日本銀行(8301)の2003年度決算は32年ぶりの経常赤字(222億円)だった。
米国が金・ドルの交換停止を表明した「ニクソン・ショック」で急激な円高となった1971年度(2298億円の赤字)以来の赤字転落となる。

赤字の最大の要因は、日銀が保有する国債の評価損だ。
日銀は量的緩和政策のもと、月に1兆2千億円の長期国債を買い入れ、巨額のおカネを供給している。

2003年度末の国債残高は初めて100兆円を超え、1年間で11兆3707億円も増えた。
一方、長期金利の指標となる新発10年物国債の流通利回りは2002年度末の0.7%から2003年度末は1.435%に上昇(債券価格は下落)。長期国債の評価損などで1兆1299億円の損失を計上した。

一般企業の当期利益の相当する当期剰余金は、銀行保有株の買い取りに伴って2002年度に積み立てた株式取引損失引当金658億円をすべて取り崩し、黒字を確保した。
それでも2002年度比9割減の555億円で、株価の上昇がなければ当期赤字に陥る可能性もあった。

自己資本を増強するため当期剰余金のうち83億円を法定準備金に繰り入れたこともあり、国に納める国庫納付金は472億円。1964年度以来の低さだった。

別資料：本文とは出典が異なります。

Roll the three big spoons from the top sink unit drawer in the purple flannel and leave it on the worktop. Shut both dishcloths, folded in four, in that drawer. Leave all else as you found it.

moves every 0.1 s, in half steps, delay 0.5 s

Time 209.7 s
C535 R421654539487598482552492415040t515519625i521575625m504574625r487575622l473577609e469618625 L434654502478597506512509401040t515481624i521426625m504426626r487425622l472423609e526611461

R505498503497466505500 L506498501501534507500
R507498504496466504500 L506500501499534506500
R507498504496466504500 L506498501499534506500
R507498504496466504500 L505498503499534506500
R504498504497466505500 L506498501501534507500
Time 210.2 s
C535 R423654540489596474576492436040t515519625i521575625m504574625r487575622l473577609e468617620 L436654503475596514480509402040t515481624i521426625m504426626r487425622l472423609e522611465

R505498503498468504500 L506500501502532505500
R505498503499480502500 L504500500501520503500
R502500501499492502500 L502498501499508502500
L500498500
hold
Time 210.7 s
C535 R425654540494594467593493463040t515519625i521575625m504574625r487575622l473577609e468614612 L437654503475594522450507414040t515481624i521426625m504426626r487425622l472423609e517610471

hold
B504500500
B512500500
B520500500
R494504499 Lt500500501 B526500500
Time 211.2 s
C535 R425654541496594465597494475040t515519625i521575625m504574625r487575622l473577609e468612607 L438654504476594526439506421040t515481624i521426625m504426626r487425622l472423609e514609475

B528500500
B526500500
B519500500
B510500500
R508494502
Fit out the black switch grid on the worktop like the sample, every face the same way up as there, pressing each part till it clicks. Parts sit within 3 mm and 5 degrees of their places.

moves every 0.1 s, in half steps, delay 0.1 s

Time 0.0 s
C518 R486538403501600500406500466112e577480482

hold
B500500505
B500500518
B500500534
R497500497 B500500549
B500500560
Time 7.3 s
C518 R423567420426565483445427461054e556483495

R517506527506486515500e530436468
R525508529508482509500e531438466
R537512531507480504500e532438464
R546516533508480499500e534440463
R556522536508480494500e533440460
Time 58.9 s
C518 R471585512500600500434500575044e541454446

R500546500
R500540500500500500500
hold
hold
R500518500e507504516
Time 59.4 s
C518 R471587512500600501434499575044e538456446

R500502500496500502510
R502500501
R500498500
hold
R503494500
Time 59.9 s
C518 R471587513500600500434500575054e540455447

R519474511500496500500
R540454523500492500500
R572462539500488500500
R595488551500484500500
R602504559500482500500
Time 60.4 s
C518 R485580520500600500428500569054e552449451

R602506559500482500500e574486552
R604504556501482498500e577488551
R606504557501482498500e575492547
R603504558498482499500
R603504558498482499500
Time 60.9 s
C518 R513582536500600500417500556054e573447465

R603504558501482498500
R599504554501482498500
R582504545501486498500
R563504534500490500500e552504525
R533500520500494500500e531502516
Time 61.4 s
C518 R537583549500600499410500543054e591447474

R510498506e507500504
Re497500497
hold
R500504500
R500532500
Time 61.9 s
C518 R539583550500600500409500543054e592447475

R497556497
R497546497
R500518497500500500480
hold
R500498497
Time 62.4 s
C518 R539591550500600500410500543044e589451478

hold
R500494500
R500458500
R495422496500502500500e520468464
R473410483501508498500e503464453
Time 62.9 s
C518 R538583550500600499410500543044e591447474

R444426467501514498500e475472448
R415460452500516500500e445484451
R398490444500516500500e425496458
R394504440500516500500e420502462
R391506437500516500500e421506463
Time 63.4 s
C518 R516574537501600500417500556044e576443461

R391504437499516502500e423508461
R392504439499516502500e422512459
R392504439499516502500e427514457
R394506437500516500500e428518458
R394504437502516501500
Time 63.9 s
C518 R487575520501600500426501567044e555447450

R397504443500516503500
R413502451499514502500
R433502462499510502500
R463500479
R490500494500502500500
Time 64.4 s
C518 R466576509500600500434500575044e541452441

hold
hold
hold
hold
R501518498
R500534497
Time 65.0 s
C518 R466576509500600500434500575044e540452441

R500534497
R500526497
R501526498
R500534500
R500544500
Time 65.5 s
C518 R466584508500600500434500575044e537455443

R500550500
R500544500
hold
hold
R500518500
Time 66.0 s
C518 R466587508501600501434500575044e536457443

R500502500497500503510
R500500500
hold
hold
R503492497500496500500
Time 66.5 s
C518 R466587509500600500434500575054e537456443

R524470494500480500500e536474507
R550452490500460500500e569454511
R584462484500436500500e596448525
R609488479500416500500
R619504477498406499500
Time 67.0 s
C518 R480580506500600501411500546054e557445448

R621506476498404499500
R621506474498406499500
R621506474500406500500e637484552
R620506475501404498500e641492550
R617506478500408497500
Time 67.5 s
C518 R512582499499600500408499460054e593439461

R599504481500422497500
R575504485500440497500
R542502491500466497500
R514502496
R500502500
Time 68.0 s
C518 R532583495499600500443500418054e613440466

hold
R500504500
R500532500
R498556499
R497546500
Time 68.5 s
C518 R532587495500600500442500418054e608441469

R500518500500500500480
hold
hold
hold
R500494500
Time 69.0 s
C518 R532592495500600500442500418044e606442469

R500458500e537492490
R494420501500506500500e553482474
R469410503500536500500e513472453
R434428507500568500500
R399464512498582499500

ただ、保有国債が原因で赤字に陥ることは、今後なくなりそうだ。
これまで日銀の国債の評価方法は低価法で、時価が簿価を下回った場合、すべて損益計算書の損失に計上していた。
このうち満期まで保有する長期国債は、2004年度決算から償却原価法に変更し、金利が国債の価格に与える影響はなくなるからだ。(有価証券等への時価法の導入

日銀の財務体質が弱くなっても、日本銀行券(紙幣)の信用がすぐに失墜するわけではなく、国民生活への直接的な影響は考えにくい。
しかし、ニクソン・ショックで1ドル=360円の固定相場が崩れた「異常事態」以来の赤字は、いかに日銀が大量の国債を買い支えているかという「隠れた異常事態」を浮き彫りにした。